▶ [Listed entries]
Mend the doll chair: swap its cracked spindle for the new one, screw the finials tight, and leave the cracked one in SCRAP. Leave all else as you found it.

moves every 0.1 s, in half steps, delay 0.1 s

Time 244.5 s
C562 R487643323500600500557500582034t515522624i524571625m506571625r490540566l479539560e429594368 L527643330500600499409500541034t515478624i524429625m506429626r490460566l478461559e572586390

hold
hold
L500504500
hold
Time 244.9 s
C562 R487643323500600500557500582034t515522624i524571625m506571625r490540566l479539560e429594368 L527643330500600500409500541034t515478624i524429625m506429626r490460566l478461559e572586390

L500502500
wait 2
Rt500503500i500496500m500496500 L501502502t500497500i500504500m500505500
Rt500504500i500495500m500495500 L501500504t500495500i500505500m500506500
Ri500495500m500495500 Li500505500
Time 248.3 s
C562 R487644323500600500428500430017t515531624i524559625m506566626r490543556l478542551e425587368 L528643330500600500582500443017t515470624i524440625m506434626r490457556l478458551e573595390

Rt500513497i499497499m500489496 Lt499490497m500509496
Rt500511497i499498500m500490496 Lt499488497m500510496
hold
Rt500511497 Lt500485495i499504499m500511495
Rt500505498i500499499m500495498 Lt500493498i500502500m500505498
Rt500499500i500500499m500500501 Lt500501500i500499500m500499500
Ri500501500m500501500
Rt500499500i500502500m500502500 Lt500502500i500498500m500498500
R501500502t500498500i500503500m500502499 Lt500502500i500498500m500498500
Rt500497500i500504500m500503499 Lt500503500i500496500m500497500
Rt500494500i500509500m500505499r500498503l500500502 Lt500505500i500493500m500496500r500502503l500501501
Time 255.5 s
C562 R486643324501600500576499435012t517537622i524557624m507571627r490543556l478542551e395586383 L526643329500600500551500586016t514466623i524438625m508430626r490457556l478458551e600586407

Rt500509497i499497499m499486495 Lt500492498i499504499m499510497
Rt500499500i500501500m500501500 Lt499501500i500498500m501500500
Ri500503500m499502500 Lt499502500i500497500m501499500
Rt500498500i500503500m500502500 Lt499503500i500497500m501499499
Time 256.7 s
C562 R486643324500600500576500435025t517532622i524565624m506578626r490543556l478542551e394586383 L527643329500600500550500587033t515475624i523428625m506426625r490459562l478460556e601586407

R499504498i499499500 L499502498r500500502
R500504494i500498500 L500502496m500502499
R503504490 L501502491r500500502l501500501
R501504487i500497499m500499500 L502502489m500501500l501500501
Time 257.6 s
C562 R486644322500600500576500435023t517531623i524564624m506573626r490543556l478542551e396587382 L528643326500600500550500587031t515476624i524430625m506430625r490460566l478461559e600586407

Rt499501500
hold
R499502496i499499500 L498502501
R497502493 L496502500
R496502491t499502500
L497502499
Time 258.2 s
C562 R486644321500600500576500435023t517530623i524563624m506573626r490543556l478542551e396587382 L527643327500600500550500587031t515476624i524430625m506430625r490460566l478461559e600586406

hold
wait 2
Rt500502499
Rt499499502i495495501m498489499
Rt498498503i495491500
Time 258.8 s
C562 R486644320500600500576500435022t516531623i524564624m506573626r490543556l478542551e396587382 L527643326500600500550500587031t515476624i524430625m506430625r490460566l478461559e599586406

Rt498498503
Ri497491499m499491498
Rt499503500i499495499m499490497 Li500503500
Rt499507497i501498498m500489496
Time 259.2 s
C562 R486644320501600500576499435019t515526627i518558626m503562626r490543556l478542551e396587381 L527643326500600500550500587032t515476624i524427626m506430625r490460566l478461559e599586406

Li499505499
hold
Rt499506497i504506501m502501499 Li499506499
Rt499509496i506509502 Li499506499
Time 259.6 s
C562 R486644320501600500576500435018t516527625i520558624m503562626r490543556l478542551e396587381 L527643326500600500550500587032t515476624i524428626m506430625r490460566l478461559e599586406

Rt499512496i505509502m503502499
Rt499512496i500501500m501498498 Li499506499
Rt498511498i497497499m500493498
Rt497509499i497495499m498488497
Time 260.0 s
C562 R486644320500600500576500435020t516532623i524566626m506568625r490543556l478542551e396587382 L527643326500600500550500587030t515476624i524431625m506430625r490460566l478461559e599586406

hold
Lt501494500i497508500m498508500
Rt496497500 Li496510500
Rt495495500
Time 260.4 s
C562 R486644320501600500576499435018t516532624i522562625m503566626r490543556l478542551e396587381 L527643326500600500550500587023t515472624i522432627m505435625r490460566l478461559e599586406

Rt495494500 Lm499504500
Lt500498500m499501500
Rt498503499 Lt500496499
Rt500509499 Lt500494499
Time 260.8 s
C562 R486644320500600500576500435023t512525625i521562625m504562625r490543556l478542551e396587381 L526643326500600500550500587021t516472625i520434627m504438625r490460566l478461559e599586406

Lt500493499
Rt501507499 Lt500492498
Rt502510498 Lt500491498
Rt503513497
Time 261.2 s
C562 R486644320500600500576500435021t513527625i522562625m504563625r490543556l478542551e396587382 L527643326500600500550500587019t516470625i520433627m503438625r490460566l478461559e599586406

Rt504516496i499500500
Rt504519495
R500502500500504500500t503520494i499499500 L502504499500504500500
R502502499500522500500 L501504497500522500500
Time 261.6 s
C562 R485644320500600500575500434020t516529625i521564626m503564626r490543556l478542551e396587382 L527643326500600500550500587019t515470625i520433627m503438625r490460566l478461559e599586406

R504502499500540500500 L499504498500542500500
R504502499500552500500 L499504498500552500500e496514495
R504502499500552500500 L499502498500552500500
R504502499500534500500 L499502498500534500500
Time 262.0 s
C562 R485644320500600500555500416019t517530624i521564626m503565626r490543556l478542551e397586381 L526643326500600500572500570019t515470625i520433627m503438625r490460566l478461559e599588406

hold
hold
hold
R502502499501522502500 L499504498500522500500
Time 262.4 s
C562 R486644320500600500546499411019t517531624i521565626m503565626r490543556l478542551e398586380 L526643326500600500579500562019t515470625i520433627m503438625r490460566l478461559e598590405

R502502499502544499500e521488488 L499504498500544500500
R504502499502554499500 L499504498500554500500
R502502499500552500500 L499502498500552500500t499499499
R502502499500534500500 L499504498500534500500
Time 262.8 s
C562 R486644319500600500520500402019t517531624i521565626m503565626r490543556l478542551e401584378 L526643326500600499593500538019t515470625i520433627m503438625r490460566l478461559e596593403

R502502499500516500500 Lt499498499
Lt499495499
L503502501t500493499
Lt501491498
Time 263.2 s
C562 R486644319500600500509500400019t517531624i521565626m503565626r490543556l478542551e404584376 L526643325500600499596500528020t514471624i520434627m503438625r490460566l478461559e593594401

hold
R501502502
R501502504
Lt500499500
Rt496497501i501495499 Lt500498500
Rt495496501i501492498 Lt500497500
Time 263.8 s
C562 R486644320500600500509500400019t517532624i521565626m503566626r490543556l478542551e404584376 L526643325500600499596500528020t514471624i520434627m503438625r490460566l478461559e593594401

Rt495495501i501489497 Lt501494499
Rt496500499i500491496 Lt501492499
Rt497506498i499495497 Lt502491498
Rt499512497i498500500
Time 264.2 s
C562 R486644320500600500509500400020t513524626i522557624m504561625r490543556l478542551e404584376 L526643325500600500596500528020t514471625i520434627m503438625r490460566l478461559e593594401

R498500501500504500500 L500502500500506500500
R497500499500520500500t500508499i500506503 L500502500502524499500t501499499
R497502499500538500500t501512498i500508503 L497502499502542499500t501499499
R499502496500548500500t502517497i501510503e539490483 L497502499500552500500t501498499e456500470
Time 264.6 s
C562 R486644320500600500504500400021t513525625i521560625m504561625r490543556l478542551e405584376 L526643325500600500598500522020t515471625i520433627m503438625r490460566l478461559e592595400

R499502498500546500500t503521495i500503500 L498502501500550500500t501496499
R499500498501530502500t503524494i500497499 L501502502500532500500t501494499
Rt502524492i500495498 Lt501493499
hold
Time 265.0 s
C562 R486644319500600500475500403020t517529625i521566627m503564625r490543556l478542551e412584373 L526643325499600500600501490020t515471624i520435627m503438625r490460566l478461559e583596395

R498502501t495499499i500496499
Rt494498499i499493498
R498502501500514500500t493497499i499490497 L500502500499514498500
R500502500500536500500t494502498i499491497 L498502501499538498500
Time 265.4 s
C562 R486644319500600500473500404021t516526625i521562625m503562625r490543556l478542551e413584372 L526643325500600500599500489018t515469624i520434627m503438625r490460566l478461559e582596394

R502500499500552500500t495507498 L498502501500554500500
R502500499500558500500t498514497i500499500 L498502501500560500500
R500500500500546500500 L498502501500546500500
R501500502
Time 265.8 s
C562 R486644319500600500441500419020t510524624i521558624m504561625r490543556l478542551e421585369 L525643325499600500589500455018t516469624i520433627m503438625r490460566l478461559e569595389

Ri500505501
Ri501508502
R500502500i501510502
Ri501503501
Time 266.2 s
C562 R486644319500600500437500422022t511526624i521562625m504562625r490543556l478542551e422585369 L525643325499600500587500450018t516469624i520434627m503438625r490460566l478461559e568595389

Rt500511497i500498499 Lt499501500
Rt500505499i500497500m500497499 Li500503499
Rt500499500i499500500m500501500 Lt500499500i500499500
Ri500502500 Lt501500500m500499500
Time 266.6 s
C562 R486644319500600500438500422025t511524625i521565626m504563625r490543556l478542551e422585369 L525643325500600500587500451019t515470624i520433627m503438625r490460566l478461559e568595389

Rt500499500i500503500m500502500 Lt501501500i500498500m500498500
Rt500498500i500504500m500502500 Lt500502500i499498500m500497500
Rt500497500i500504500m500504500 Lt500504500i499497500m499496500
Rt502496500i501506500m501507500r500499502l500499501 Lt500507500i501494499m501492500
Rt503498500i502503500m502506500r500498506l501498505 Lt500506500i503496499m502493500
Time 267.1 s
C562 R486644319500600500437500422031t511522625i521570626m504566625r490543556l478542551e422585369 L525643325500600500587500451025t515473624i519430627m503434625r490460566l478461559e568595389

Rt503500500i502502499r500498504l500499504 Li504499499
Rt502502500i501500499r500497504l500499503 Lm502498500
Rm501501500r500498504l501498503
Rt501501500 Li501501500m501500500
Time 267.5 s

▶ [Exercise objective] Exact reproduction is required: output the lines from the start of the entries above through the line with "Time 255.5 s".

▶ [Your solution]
Mend the doll chair: swap its cracked spindle for the new one, screw the finials tight, and leave the cracked one in SCRAP. Leave all else as you found it.

moves every 0.1 s, in half steps, delay 0.1 s

Time 244.5 s
C562 R487643323500600500557500582034t515522624i524571625m506571625r490540566l479539560e429594368 L527643330500600499409500541034t515478624i524429625m506429626r490460566l478461559e572586390

hold
hold
L500504500
hold
Time 244.9 s
C562 R487643323500600500557500582034t515522624i524571625m506571625r490540566l479539560e429594368 L527643330500600500409500541034t515478624i524429625m506429626r490460566l478461559e572586390

L500502500
wait 2
Rt500503500i500496500m500496500 L501502502t500497500i500504500m500505500
Rt500504500i500495500m500495500 L501500504t500495500i500505500m500506500
Ri500495500m500495500 Li500505500
Time 248.3 s
C562 R487644323500600500428500430017t515531624i524559625m506566626r490543556l478542551e425587368 L528643330500600500582500443017t515470624i524440625m506434626r490457556l478458551e573595390

Rt500513497i499497499m500489496 Lt499490497m500509496
Rt500511497i499498500m500490496 Lt499488497m500510496
hold
Rt500511497 Lt500485495i499504499m500511495
Rt500505498i500499499m500495498 Lt500493498i500502500m500505498
Rt500499500i500500499m500500501 Lt500501500i500499500m500499500
Ri500501500m500501500
Rt500499500i500502500m500502500 Lt500502500i500498500m500498500
R501500502t500498500i500503500m500502499 Lt500502500i500498500m500498500
Rt500497500i500504500m500503499 Lt500503500i500496500m500497500
Rt500494500i500509500m500505499r500498503l500500502 Lt500505500i500493500m500496500r500502503l500501501
Time 255.5 s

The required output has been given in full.